You're reading: UN puts off destroying last smallpox viruses

Health ministers from around the world agreed on May 24 to put off setting a deadline to destroy the last known stockpiles of the smallpox virus for three more years, rejecting a U.S. plan that had called for a five-year delay.

After two days of heated debate, the 193-nation World Health Assembly agreed by consensus to a compromise that calls for another review in 2014.

The United States had proposed a five-year extension to destroying the U.S. and Russian stockpiles, arguing that more research is needed and the stockpiles could help prevent one of the world’s deadliest diseases from being used as a biological weapon.

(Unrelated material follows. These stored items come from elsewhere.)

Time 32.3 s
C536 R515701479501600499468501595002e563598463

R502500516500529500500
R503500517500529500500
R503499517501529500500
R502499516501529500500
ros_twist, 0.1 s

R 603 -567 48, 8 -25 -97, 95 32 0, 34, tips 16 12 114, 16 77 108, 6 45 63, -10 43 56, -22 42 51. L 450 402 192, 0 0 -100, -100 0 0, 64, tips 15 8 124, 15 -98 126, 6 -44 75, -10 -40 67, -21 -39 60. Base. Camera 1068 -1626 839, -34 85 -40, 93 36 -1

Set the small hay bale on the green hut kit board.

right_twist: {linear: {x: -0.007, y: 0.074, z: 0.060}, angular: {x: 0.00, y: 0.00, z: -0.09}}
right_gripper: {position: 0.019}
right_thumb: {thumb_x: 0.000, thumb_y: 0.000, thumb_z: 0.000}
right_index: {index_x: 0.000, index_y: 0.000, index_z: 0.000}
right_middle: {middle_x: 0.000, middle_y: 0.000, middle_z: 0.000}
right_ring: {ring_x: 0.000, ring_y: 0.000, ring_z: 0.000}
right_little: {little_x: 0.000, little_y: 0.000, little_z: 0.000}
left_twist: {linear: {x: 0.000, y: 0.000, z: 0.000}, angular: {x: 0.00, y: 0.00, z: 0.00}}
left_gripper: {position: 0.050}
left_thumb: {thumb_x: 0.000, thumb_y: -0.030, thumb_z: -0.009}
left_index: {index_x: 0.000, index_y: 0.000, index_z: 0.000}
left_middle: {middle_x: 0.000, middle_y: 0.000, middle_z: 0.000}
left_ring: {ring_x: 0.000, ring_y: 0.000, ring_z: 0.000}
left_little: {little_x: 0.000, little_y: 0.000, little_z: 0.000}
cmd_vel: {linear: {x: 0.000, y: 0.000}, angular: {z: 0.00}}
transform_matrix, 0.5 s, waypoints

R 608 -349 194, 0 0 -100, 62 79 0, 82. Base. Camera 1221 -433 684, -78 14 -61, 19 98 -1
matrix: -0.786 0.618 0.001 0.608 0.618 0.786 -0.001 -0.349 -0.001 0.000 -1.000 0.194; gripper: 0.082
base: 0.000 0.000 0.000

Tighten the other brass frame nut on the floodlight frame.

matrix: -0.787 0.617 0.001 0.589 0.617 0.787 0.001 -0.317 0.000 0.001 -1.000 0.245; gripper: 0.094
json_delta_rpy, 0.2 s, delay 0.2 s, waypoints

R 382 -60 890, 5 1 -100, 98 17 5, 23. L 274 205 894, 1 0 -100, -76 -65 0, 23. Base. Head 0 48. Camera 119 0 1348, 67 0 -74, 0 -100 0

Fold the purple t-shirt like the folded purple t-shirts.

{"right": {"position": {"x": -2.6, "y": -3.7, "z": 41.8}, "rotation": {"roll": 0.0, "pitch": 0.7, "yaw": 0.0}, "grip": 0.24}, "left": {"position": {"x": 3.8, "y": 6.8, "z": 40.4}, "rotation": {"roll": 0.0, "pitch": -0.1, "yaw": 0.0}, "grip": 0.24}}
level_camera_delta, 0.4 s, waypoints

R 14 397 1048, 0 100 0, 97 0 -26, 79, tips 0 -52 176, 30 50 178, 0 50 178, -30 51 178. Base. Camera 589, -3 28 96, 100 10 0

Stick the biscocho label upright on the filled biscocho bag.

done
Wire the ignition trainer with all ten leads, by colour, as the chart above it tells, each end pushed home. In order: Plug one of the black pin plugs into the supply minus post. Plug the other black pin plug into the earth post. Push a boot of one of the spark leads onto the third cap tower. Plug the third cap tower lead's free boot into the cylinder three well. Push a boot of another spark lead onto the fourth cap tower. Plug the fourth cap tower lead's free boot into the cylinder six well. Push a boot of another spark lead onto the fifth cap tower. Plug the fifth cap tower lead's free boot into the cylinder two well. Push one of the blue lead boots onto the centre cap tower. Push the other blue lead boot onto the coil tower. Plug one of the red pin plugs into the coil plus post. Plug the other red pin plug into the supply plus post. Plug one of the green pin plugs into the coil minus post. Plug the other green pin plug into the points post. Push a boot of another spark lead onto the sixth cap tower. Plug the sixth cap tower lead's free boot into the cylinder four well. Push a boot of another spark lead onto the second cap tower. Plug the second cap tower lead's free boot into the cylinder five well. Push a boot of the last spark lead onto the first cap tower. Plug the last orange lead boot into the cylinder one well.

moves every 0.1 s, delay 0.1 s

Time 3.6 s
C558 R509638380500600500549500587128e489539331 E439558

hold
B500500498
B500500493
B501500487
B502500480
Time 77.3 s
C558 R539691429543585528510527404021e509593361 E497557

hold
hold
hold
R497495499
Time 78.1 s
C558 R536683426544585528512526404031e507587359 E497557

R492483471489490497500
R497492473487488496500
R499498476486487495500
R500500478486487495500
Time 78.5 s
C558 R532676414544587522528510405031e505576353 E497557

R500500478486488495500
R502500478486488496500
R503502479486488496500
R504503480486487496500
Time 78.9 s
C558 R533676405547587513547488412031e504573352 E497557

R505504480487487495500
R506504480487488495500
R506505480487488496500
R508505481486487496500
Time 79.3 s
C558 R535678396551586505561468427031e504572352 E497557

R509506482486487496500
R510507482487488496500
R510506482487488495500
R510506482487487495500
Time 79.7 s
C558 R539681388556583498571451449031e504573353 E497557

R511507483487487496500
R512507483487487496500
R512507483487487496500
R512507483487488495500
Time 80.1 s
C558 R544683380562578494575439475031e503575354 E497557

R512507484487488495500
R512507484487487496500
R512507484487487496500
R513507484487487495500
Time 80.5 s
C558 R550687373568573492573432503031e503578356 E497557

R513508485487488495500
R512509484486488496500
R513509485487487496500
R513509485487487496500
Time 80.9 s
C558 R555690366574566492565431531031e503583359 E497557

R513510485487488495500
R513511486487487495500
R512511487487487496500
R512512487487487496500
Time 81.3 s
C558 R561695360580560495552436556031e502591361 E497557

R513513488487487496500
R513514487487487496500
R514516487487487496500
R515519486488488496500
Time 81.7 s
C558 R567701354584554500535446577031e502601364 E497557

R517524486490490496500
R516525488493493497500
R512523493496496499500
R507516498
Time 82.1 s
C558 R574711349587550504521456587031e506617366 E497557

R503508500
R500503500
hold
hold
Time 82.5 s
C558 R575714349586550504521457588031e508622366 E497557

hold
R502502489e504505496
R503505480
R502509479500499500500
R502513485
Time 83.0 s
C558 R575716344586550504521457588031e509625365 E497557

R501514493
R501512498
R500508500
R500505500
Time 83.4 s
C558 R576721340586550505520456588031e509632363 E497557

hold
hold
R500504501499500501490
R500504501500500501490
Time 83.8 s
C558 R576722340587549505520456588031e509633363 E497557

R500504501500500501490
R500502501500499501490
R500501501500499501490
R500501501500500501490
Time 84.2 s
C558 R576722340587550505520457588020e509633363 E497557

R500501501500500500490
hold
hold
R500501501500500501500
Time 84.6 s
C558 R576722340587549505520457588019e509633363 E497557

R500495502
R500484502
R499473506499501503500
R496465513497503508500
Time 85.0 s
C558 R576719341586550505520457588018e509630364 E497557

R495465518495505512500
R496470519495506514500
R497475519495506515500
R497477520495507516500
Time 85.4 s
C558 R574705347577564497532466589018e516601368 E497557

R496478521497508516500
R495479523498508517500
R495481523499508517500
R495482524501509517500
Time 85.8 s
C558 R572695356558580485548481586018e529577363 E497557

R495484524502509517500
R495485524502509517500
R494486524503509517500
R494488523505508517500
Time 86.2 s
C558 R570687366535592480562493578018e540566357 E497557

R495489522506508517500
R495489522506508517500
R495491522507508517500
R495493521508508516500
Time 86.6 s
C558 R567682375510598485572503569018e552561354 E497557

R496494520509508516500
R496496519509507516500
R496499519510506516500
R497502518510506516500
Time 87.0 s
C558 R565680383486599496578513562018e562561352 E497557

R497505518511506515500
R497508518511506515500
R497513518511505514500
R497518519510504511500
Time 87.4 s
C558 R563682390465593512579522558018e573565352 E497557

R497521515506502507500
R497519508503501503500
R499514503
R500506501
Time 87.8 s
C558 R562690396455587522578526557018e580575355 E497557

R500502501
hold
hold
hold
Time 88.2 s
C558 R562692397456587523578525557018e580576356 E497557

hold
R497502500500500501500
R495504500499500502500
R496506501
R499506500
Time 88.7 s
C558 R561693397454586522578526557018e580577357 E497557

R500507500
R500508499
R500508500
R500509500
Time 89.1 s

But opponents at the decision-making assembly of the World Health Organization said they saw little reason to retain the stockpiles, and objected to the delay in destroying them.

Dr. Nils Daulaire, head of the U.S. Office of Global Health Affairs and the chief American delegate to the assembly, expressed some disappointment but said the compromise was satisfactory.

"We were disappointed that despite the fact that we had extremely strong support for a resolution that would have even more strongly endorsed the program of research and that a majority of that support came from the global south, that Iran almost unilaterally blocked that," he said. "We could have won a vote if we had chosen to go that route, but it was not the way we view the well-being of both WHO processes and global health."

The assembly, like the U.N. General Assembly, is a world forum whose decisions aren’t legally binding. It declared smallpox officially eradicated in 1980, and the U.N. health agency has been discussing whether to destroy the virus since 1986.

Then in 2007, the health assembly asked WHO’s director-general to oversee a major review of the situation so that the 2011 assembly could agree on when to destroy the last known stockpiles.

Daulaire said the U.S. would act in accordance with the decisions made by the assembly.

"We’re very committed to consensus decisions at WHO," he said. "We believe even more strongly that WHO is a very important institution and that it has moral force and that maintaining consensus and acting on the basis of that consensus is critical for global public health."

WHO officials said in a statement that the assembly "strongly reaffirmed the decision of previous assemblies that the remaining stock of smallpox (variola) virus should be destroyed when crucial research based on the virus has been completed."